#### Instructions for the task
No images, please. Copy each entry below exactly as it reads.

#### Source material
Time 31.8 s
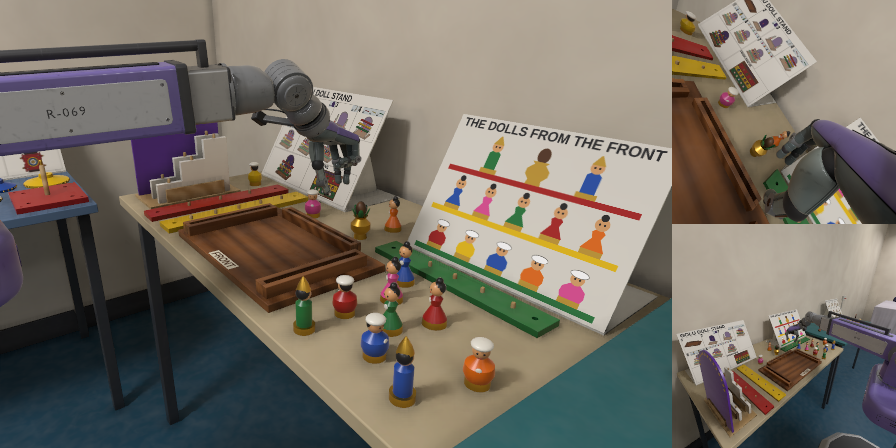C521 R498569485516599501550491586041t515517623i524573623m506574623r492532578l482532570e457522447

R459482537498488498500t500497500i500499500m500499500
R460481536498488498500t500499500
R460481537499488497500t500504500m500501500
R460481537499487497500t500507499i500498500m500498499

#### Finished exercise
Time 31.8 s
C521 R498569485516599501550491586041t515517623i524573623m506574623r492532578l482532570e457522447

R459482537498488498500t500497500i500499500m500499500
R460481536498488498500t500499500
R460481537499488497500t500504500m500501500
R460481537499487497500t500507499i500498500m500498499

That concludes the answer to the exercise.